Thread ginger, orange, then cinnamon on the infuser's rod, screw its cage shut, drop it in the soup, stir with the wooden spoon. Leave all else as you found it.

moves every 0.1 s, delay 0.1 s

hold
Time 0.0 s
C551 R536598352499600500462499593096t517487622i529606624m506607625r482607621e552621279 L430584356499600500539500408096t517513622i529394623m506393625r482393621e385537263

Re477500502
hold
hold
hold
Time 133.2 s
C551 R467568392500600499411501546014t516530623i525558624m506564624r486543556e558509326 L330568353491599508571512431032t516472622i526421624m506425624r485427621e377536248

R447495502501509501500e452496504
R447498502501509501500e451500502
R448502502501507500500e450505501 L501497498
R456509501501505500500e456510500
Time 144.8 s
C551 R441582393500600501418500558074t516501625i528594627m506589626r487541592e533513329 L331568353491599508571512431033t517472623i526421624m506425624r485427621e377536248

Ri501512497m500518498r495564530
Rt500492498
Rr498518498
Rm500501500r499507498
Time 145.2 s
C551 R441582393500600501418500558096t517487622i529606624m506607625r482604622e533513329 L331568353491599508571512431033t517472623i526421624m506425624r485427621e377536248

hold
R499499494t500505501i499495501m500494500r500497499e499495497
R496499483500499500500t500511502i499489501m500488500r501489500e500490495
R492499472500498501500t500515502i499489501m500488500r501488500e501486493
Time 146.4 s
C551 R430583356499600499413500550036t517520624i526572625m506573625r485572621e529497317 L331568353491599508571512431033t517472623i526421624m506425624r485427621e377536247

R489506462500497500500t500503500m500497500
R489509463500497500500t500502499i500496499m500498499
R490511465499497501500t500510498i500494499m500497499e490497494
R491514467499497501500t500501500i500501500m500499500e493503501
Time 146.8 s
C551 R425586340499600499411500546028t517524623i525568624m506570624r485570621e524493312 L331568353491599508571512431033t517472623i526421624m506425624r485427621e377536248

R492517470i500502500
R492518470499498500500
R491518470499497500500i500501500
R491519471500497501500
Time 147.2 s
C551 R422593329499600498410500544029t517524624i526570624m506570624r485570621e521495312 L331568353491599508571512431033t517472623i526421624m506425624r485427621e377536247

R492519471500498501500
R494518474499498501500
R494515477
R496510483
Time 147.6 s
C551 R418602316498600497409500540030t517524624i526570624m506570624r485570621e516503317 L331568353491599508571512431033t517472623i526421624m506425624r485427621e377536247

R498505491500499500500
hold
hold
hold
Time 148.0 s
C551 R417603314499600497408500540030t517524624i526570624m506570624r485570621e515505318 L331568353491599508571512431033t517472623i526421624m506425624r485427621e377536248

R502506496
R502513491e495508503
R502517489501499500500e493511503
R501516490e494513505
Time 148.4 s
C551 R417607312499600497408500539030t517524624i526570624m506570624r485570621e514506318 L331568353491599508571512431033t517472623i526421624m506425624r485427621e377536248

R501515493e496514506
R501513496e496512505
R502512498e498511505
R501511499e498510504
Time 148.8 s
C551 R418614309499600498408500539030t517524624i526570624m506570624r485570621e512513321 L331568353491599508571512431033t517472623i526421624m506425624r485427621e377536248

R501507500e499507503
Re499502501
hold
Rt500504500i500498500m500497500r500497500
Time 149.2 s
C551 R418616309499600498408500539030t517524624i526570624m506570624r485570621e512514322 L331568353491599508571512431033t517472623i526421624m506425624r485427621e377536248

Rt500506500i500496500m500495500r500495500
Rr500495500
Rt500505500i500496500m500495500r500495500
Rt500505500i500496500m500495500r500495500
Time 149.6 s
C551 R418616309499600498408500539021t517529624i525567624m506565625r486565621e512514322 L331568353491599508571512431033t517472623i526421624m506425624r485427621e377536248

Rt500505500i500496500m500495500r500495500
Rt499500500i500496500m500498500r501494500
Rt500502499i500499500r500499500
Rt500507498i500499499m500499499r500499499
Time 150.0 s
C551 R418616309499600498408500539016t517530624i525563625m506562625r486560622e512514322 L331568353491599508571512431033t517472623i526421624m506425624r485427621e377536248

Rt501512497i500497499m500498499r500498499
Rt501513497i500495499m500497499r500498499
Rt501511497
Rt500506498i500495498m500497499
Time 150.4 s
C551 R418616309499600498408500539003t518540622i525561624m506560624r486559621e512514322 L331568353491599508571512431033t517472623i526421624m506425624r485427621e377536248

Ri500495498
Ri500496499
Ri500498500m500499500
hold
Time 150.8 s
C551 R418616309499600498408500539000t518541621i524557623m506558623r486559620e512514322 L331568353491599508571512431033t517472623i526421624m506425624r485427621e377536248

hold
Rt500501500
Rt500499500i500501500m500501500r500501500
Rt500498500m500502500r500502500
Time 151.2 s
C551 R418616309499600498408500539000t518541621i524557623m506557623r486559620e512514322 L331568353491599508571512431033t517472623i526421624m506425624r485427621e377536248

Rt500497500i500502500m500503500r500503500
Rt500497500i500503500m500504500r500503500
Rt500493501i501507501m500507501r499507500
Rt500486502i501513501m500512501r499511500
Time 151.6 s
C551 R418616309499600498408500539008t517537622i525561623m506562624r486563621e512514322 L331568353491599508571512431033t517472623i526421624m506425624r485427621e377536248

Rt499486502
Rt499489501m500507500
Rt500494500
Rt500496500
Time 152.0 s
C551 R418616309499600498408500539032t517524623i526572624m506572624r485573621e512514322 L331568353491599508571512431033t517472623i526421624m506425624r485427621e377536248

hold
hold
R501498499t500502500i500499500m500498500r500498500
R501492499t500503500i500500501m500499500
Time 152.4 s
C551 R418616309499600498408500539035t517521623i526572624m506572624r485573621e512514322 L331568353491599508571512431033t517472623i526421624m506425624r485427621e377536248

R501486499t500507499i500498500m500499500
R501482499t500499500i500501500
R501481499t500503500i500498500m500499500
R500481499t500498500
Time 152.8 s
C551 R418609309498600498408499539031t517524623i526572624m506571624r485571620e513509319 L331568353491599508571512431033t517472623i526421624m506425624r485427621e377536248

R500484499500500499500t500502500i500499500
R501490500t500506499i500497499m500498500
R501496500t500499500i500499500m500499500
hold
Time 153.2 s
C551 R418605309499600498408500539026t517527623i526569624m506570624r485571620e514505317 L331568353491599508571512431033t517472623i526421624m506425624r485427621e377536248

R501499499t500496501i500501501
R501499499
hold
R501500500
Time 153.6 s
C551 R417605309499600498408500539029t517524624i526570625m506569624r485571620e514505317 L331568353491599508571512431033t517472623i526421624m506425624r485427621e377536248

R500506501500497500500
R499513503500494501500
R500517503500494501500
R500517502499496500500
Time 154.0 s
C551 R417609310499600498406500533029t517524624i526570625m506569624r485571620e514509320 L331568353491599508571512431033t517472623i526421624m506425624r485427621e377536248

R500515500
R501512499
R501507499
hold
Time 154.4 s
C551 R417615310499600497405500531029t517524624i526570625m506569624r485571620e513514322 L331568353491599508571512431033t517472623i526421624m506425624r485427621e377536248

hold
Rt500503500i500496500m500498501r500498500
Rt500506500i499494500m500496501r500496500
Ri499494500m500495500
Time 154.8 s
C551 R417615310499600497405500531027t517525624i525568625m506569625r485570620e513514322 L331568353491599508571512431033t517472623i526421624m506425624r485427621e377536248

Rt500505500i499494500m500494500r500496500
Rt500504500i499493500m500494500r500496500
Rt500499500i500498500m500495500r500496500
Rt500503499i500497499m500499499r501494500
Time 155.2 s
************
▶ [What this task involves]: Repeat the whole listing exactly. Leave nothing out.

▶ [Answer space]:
Thread ginger, orange, then cinnamon on the infuser's rod, screw its cage shut, drop it in the soup, stir with the wooden spoon. Leave all else as you found it.

moves every 0.1 s, delay 0.1 s

hold
Time 0.0 s
C551 R536598352499600500462499593096t517487622i529606624m506607625r482607621e552621279 L430584356499600500539500408096t517513622i529394623m506393625r482393621e385537263

Re477500502
hold
hold
hold
Time 133.2 s
C551 R467568392500600499411501546014t516530623i525558624m506564624r486543556e558509326 L330568353491599508571512431032t516472622i526421624m506425624r485427621e377536248

R447495502501509501500e452496504
R447498502501509501500e451500502
R448502502501507500500e450505501 L501497498
R456509501501505500500e456510500
Time 144.8 s
C551 R441582393500600501418500558074t516501625i528594627m506589626r487541592e533513329 L331568353491599508571512431033t517472623i526421624m506425624r485427621e377536248

Ri501512497m500518498r495564530
Rt500492498
Rr498518498
Rm500501500r499507498
Time 145.2 s
C551 R441582393500600501418500558096t517487622i529606624m506607625r482604622e533513329 L331568353491599508571512431033t517472623i526421624m506425624r485427621e377536248

hold
R499499494t500505501i499495501m500494500r500497499e499495497
R496499483500499500500t500511502i499489501m500488500r501489500e500490495
R492499472500498501500t500515502i499489501m500488500r501488500e501486493
Time 146.4 s
C551 R430583356499600499413500550036t517520624i526572625m506573625r485572621e529497317 L331568353491599508571512431033t517472623i526421624m506425624r485427621e377536247

R489506462500497500500t500503500m500497500
R489509463500497500500t500502499i500496499m500498499
R490511465499497501500t500510498i500494499m500497499e490497494
R491514467499497501500t500501500i500501500m500499500e493503501
Time 146.8 s
C551 R425586340499600499411500546028t517524623i525568624m506570624r485570621e524493312 L331568353491599508571512431033t517472623i526421624m506425624r485427621e377536248

R492517470i500502500
R492518470499498500500
R491518470499497500500i500501500
R491519471500497501500
Time 147.2 s
C551 R422593329499600498410500544029t517524624i526570624m506570624r485570621e521495312 L331568353491599508571512431033t517472623i526421624m506425624r485427621e377536247

R492519471500498501500
R494518474499498501500
R494515477
R496510483
Time 147.6 s
C551 R418602316498600497409500540030t517524624i526570624m506570624r485570621e516503317 L331568353491599508571512431033t517472623i526421624m506425624r485427621e377536247

R498505491500499500500
hold
hold
hold
Time 148.0 s
C551 R417603314499600497408500540030t517524624i526570624m506570624r485570621e515505318 L331568353491599508571512431033t517472623i526421624m506425624r485427621e377536248

R502506496
R502513491e495508503
R502517489501499500500e493511503
R501516490e494513505
Time 148.4 s
C551 R417607312499600497408500539030t517524624i526570624m506570624r485570621e514506318 L331568353491599508571512431033t517472623i526421624m506425624r485427621e377536248

R501515493e496514506
R501513496e496512505
R502512498e498511505
R501511499e498510504
Time 148.8 s
C551 R418614309499600498408500539030t517524624i526570624m506570624r485570621e512513321 L331568353491599508571512431033t517472623i526421624m506425624r485427621e377536248

R501507500e499507503
Re499502501
hold
Rt500504500i500498500m500497500r500497500
Time 149.2 s
C551 R418616309499600498408500539030t517524624i526570624m506570624r485570621e512514322 L331568353491599508571512431033t517472623i526421624m506425624r485427621e377536248

Rt500506500i500496500m500495500r500495500
Rr500495500
Rt500505500i500496500m500495500r500495500
Rt500505500i500496500m500495500r500495500
Time 149.6 s
C551 R418616309499600498408500539021t517529624i525567624m506565625r486565621e512514322 L331568353491599508571512431033t517472623i526421624m506425624r485427621e377536248

Rt500505500i500496500m500495500r500495500
Rt499500500i500496500m500498500r501494500
Rt500502499i500499500r500499500
Rt500507498i500499499m500499499r500499499
Time 150.0 s
C551 R418616309499600498408500539016t517530624i525563625m506562625r486560622e512514322 L331568353491599508571512431033t517472623i526421624m506425624r485427621e377536248

Rt501512497i500497499m500498499r500498499
Rt501513497i500495499m500497499r500498499
Rt501511497
Rt500506498i500495498m500497499
Time 150.4 s
C551 R418616309499600498408500539003t518540622i525561624m506560624r486559621e512514322 L331568353491599508571512431033t517472623i526421624m506425624r485427621e377536248

Ri500495498
Ri500496499
Ri500498500m500499500
hold
Time 150.8 s
C551 R418616309499600498408500539000t518541621i524557623m506558623r486559620e512514322 L331568353491599508571512431033t517472623i526421624m506425624r485427621e377536248

hold
Rt500501500
Rt500499500i500501500m500501500r500501500
Rt500498500m500502500r500502500
Time 151.2 s
C551 R418616309499600498408500539000t518541621i524557623m506557623r486559620e512514322 L331568353491599508571512431033t517472623i526421624m506425624r485427621e377536248

Rt500497500i500502500m500503500r500503500
Rt500497500i500503500m500504500r500503500
Rt500493501i501507501m500507501r499507500
Rt500486502i501513501m500512501r499511500
Time 151.6 s
C551 R418616309499600498408500539008t517537622i525561623m506562624r486563621e512514322 L331568353491599508571512431033t517472623i526421624m506425624r485427621e377536248

Rt499486502
Rt499489501m500507500
Rt500494500
Rt500496500
Time 152.0 s
C551 R418616309499600498408500539032t517524623i526572624m506572624r485573621e512514322 L331568353491599508571512431033t517472623i526421624m506425624r485427621e377536248

hold
hold
R501498499t500502500i500499500m500498500r500498500
R501492499t500503500i500500501m500499500
Time 152.4 s
C551 R418616309499600498408500539035t517521623i526572624m506572624r485573621e512514322 L331568353491599508571512431033t517472623i526421624m506425624r485427621e377536248

R501486499t500507499i500498500m500499500
R501482499t500499500i500501500
R501481499t500503500i500498500m500499500
R500481499t500498500
Time 152.8 s
C551 R418609309498600498408499539031t517524623i526572624m506571624r485571620e513509319 L331568353491599508571512431033t517472623i526421624m506425624r485427621e377536248

R500484499500500499500t500502500i500499500
R501490500t500506499i500497499m500498500
R501496500t500499500i500499500m500499500
hold
Time 153.2 s
C551 R418605309499600498408500539026t517527623i526569624m506570624r485571620e514505317 L331568353491599508571512431033t517472623i526421624m506425624r485427621e377536248

R501499499t500496501i500501501
R501499499
hold
R501500500
Time 153.6 s
C551 R417605309499600498408500539029t517524624i526570625m506569624r485571620e514505317 L331568353491599508571512431033t517472623i526421624m506425624r485427621e377536248

R500506501500497500500
R499513503500494501500
R500517503500494501500
R500517502499496500500
Time 154.0 s
C551 R417609310499600498406500533029t517524624i526570625m506569624r485571620e514509320 L331568353491599508571512431033t517472623i526421624m506425624r485427621e377536248

R500515500
R501512499
R501507499
hold
Time 154.4 s
C551 R417615310499600497405500531029t517524624i526570625m506569624r485571620e513514322 L331568353491599508571512431033t517472623i526421624m506425624r485427621e377536248

hold
Rt500503500i500496500m500498501r500498500
Rt500506500i499494500m500496501r500496500
Ri499494500m500495500
Time 154.8 s
C551 R417615310499600497405500531027t517525624i525568625m506569625r485570620e513514322 L331568353491599508571512431033t517472623i526421624m506425624r485427621e377536248

Rt500505500i499494500m500494500r500496500
Rt500504500i499493500m500494500r500496500
Rt500499500i500498500m500495500r500496500
Rt500503499i500497499m500499499r501494500
Time 155.2 s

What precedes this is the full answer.